While the vast majority of this elevated section occurs within the boundaries of Central Park, there are some portions that leave it. For example this piece that briefly goes a block away to float at mid-building level:
Here’s a complete gallery of some of this upper portion from my ride:
As you can see – certainly futurist. What isn’t futurist though is me getting the sprint jersey, ever. Instead, that’s just the beauty of riding the course at a time when nobody else is riding it. Zero peoples. Which is pretty much the only time I’ll ever get that.
But then I doubled-down on that and also got the route record (lap record) holders jersey too! It’s orange. And they even split across my back to showcase my awesomeness:
Again, the fact that I was the only one racing isn’t important here. What’s important is that I won.
Oh, speaking of winning – here’s a bit of a gallery from the run route too around the lake. That’s the portion that’s runners only. It’s very…quiet.
And yes, all of this should be available at this very moment for you, hot dog stands and all. You’ll need to update your app though across whatever devices you’re using.
There’s no doubt that the New York City course is a welcome addition. It brings us our second course in just a handful of months – a big change from previous years. Of course, it probably won’t appease everyone – but I can’t imagine too many that will be upset by it.

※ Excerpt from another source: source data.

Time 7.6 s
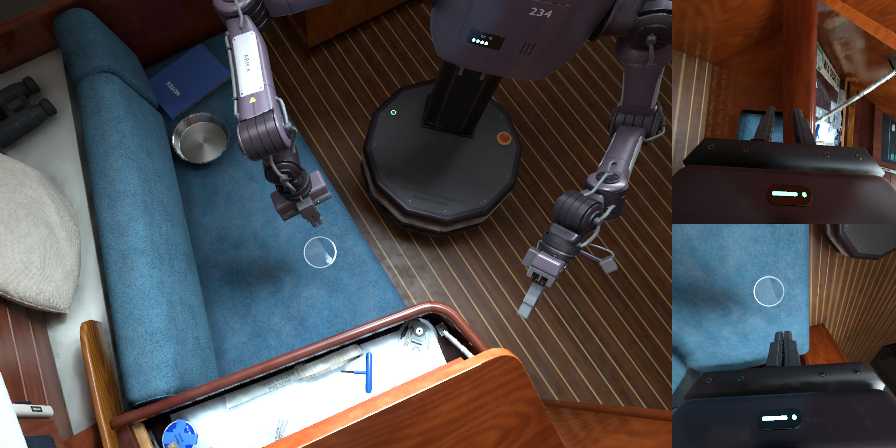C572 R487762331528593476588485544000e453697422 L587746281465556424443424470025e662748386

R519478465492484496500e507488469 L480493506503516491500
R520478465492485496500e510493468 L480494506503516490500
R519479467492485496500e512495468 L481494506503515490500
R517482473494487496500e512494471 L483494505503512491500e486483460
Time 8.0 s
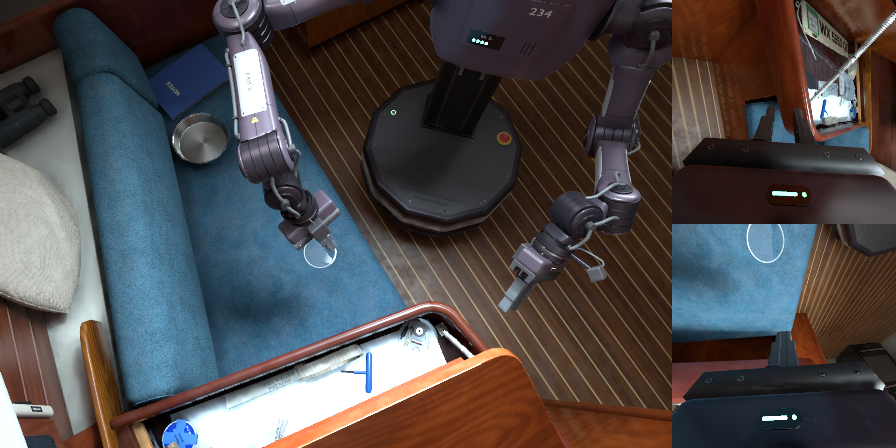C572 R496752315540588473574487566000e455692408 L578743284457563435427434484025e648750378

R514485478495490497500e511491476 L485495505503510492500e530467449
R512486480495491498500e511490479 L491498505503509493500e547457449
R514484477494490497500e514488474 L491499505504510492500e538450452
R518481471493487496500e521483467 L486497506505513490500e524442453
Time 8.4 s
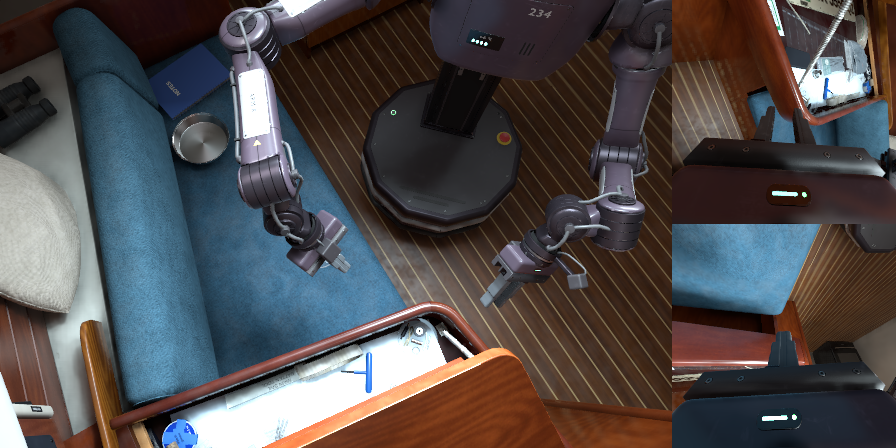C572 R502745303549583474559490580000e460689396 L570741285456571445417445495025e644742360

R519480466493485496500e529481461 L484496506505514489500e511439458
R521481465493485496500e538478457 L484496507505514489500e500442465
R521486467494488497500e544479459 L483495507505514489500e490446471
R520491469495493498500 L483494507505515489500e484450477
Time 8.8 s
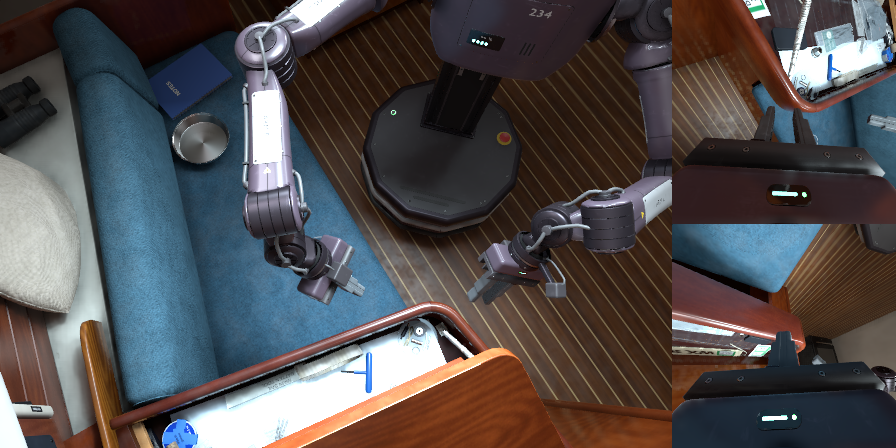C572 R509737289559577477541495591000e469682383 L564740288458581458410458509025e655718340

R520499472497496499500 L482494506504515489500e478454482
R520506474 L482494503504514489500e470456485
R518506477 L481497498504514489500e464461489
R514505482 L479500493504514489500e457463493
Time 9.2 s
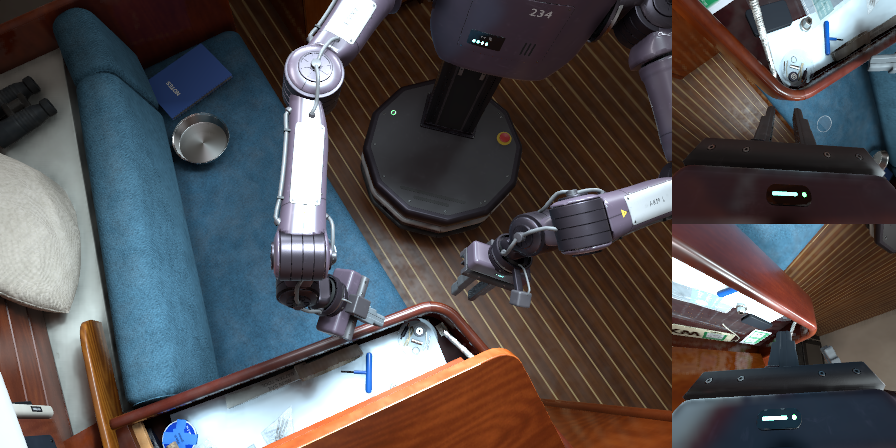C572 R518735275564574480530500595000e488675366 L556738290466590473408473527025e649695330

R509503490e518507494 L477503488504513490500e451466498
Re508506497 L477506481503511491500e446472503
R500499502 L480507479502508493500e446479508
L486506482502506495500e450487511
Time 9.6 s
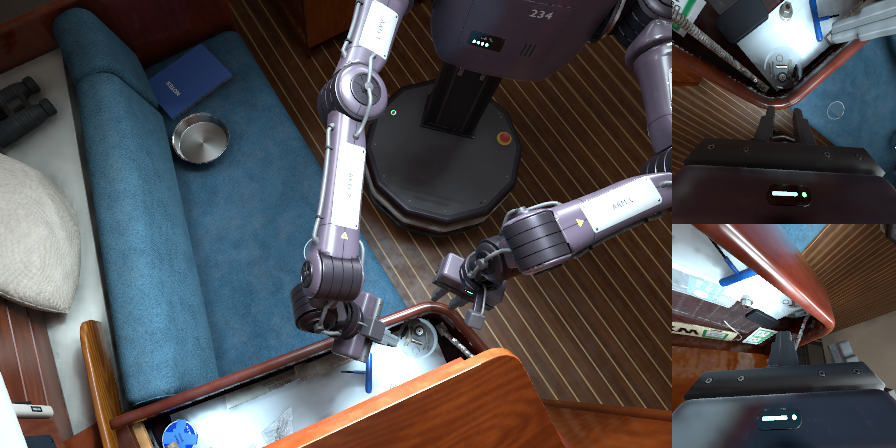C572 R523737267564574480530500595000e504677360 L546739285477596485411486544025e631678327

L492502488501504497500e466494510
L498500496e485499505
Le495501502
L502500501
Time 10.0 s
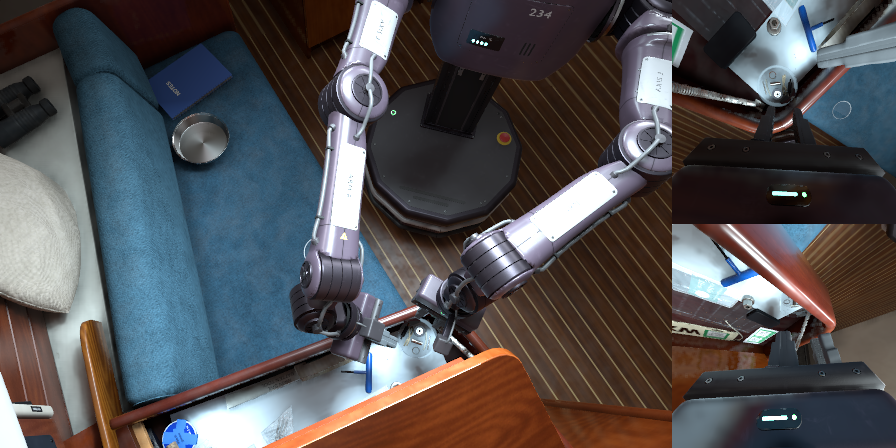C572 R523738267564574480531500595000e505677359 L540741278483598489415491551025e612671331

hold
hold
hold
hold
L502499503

The bigger question in some ways is where Zwift goes from here. Certainly they have plans for world domination, but I can’t help but think that this shows the importance of having functionality like world (map) switching. When I checked in last night there were nearly 4,000 people on Zwift concurrently. And while that might work on a larger map like Zwift Island, it’s less practical on smaller roadway courses like Innsbruck and New York City, which only have about 25KM of roads each. And it’s not even winter yet.

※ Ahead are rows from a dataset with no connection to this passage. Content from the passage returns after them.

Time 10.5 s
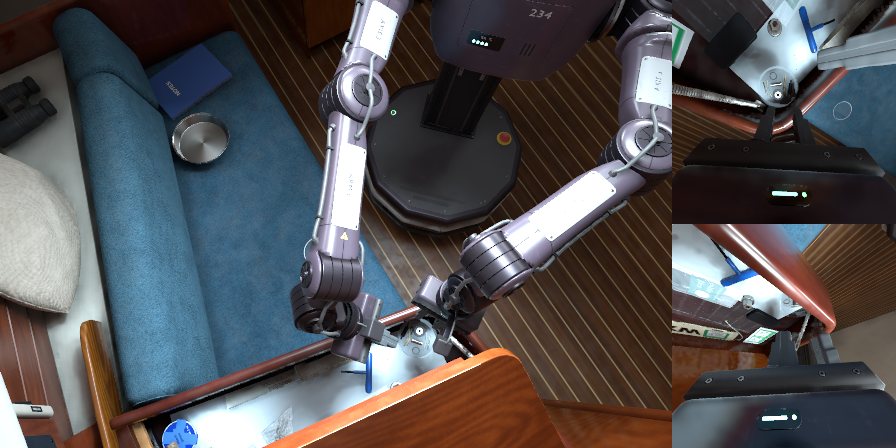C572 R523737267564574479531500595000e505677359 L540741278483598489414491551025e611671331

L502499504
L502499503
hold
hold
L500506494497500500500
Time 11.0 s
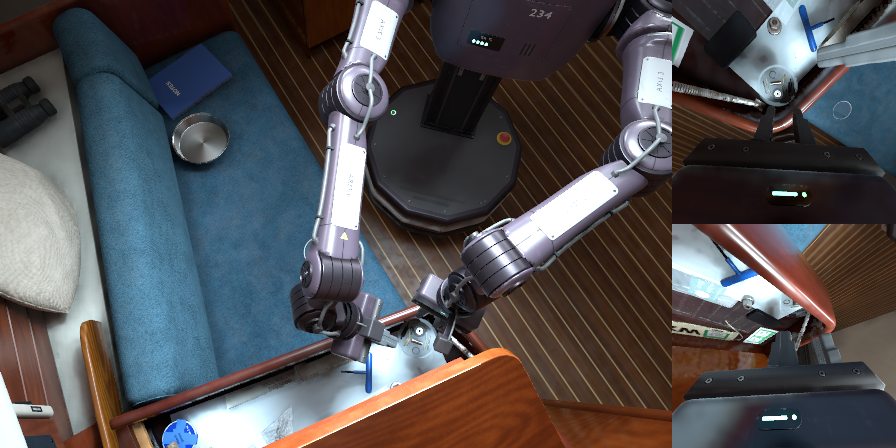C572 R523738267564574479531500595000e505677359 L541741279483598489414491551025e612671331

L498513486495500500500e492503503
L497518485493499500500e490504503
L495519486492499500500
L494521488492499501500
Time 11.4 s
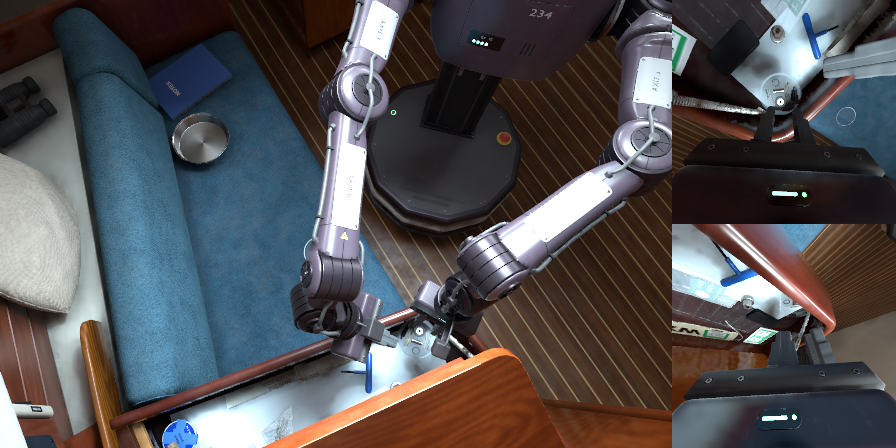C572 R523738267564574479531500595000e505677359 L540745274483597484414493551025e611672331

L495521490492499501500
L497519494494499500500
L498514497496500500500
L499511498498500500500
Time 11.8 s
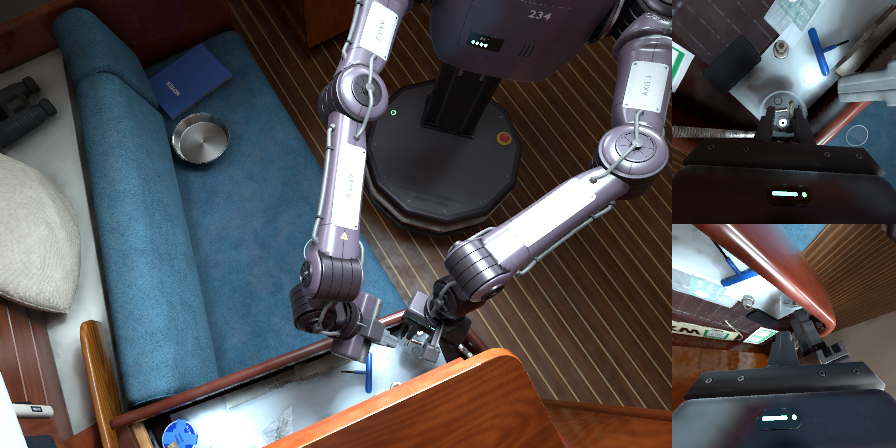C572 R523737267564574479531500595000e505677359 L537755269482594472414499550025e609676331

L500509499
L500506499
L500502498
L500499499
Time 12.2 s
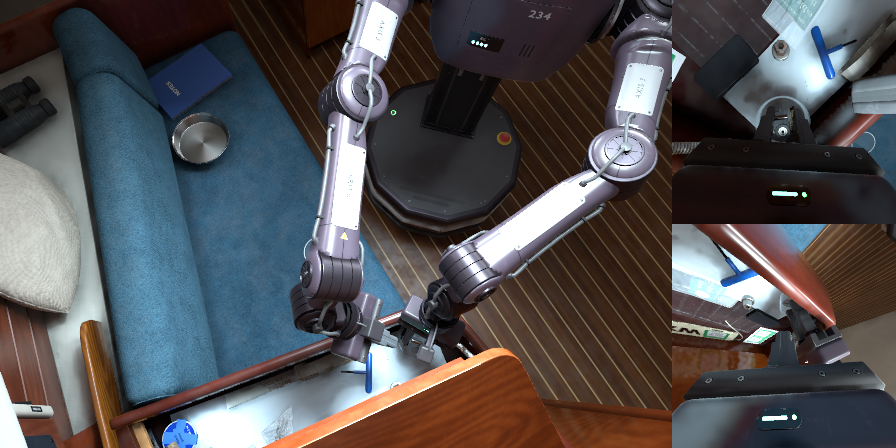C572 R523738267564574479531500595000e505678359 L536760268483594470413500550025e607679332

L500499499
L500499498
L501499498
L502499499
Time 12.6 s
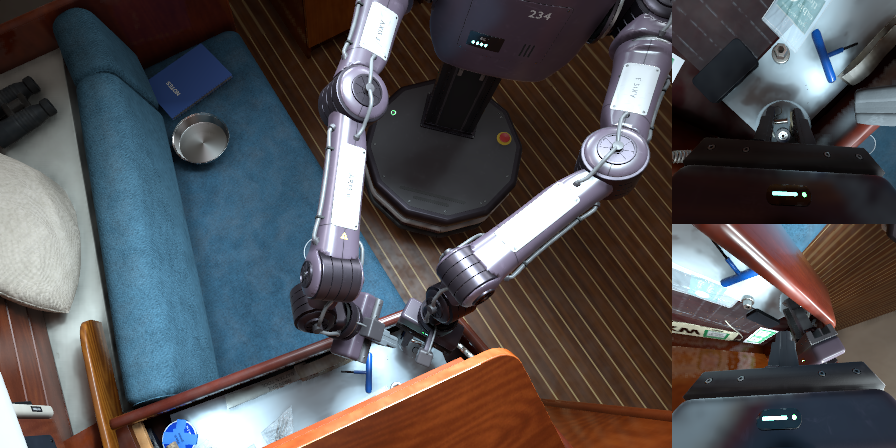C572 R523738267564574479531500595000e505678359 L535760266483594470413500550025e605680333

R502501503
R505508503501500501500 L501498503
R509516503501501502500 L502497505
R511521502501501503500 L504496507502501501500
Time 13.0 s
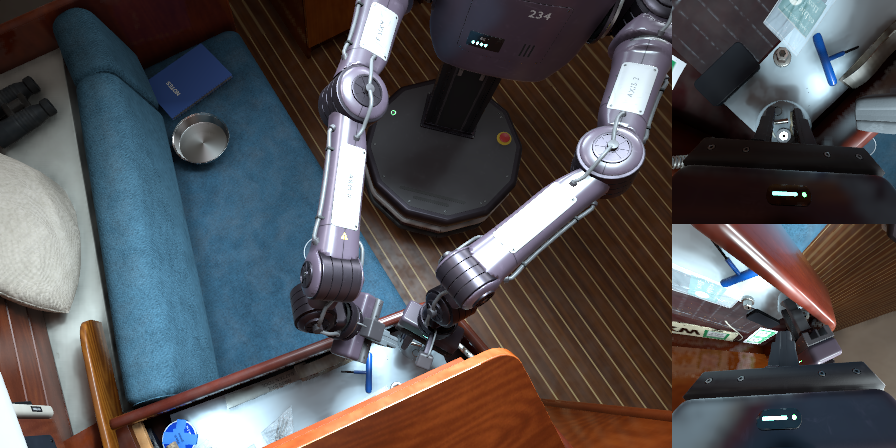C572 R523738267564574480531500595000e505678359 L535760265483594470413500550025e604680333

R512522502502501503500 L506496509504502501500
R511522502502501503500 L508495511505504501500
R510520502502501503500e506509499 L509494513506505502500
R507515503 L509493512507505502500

The other aspect I’d like to see Zwift focus on is upping their training game. Certainly the focus on structured training over the past year is good – but I can’t help but feel they’re still lagging behind what others are doing in terms of dynamically looking at performances and suggesting workouts that best fit to that. There are some amazing things that Xert, TrainerRoad, and SufferFest are doing around the holistic aspect of training that Zwift could take cues from.
Still, today’s addition should keep things fresh for a while to come. Plus, who doesn’t like a route named the ‘Everything Bagel’? If only I could get good NYC bagels here in Amsterdam. Mmm…bagels.
With that – thanks for reading and have a good weekend!